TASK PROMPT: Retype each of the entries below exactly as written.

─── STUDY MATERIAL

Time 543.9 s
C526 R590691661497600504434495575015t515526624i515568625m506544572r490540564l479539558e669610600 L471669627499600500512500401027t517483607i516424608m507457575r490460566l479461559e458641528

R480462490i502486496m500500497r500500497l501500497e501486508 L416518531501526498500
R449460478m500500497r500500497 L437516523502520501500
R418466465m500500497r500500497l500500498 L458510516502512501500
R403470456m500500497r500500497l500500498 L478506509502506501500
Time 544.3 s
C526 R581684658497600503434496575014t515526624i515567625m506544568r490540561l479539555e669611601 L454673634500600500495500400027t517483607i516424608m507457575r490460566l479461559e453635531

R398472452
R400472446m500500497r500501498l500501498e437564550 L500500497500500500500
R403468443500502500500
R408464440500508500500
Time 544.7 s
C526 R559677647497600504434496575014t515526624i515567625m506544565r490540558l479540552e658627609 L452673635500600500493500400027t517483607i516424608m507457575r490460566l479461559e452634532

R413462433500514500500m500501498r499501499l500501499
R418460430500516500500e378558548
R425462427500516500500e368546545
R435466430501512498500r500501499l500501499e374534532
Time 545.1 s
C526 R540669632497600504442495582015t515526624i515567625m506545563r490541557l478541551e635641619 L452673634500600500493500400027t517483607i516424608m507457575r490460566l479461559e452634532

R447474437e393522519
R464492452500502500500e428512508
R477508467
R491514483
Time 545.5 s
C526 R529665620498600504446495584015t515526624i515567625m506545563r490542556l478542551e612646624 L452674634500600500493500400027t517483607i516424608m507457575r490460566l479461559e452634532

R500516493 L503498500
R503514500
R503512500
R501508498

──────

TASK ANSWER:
Time 543.9 s
C526 R590691661497600504434495575015t515526624i515568625m506544572r490540564l479539558e669610600 L471669627499600500512500401027t517483607i516424608m507457575r490460566l479461559e458641528

R480462490i502486496m500500497r500500497l501500497e501486508 L416518531501526498500
R449460478m500500497r500500497 L437516523502520501500
R418466465m500500497r500500497l500500498 L458510516502512501500
R403470456m500500497r500500497l500500498 L478506509502506501500
Time 544.3 s
C526 R581684658497600503434496575014t515526624i515567625m506544568r490540561l479539555e669611601 L454673634500600500495500400027t517483607i516424608m507457575r490460566l479461559e453635531

R398472452
R400472446m500500497r500501498l500501498e437564550 L500500497500500500500
R403468443500502500500
R408464440500508500500
Time 544.7 s
C526 R559677647497600504434496575014t515526624i515567625m506544565r490540558l479540552e658627609 L452673635500600500493500400027t517483607i516424608m507457575r490460566l479461559e452634532

R413462433500514500500m500501498r499501499l500501499
R418460430500516500500e378558548
R425462427500516500500e368546545
R435466430501512498500r500501499l500501499e374534532
Time 545.1 s
C526 R540669632497600504442495582015t515526624i515567625m506545563r490541557l478541551e635641619 L452673634500600500493500400027t517483607i516424608m507457575r490460566l479461559e452634532

R447474437e393522519
R464492452500502500500e428512508
R477508467
R491514483
Time 545.5 s
C526 R529665620498600504446495584015t515526624i515567625m506545563r490542556l478542551e612646624 L452674634500600500493500400027t517483607i516424608m507457575r490460566l479461559e452634532

R500516493 L503498500
R503514500
R503512500
R501508498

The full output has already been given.